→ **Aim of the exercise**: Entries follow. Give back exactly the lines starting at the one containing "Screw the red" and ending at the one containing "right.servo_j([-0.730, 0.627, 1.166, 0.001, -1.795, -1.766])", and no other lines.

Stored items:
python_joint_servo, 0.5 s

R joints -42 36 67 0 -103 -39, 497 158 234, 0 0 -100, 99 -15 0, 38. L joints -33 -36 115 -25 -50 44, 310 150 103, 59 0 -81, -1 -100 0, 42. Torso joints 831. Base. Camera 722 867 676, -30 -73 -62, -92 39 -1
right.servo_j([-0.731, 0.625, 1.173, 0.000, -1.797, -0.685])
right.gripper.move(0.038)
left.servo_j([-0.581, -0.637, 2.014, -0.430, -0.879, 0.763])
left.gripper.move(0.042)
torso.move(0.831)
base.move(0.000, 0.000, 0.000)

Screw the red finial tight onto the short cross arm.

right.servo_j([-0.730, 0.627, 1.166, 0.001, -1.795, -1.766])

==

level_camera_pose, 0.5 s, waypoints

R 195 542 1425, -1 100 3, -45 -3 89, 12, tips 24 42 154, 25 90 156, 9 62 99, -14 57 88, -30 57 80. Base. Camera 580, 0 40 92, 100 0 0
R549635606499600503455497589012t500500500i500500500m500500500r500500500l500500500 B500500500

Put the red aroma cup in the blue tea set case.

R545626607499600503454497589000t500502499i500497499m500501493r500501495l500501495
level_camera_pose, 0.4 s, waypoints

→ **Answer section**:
Screw the red finial tight onto the short cross arm.

right.servo_j([-0.730, 0.627, 1.166, 0.001, -1.795, -1.766])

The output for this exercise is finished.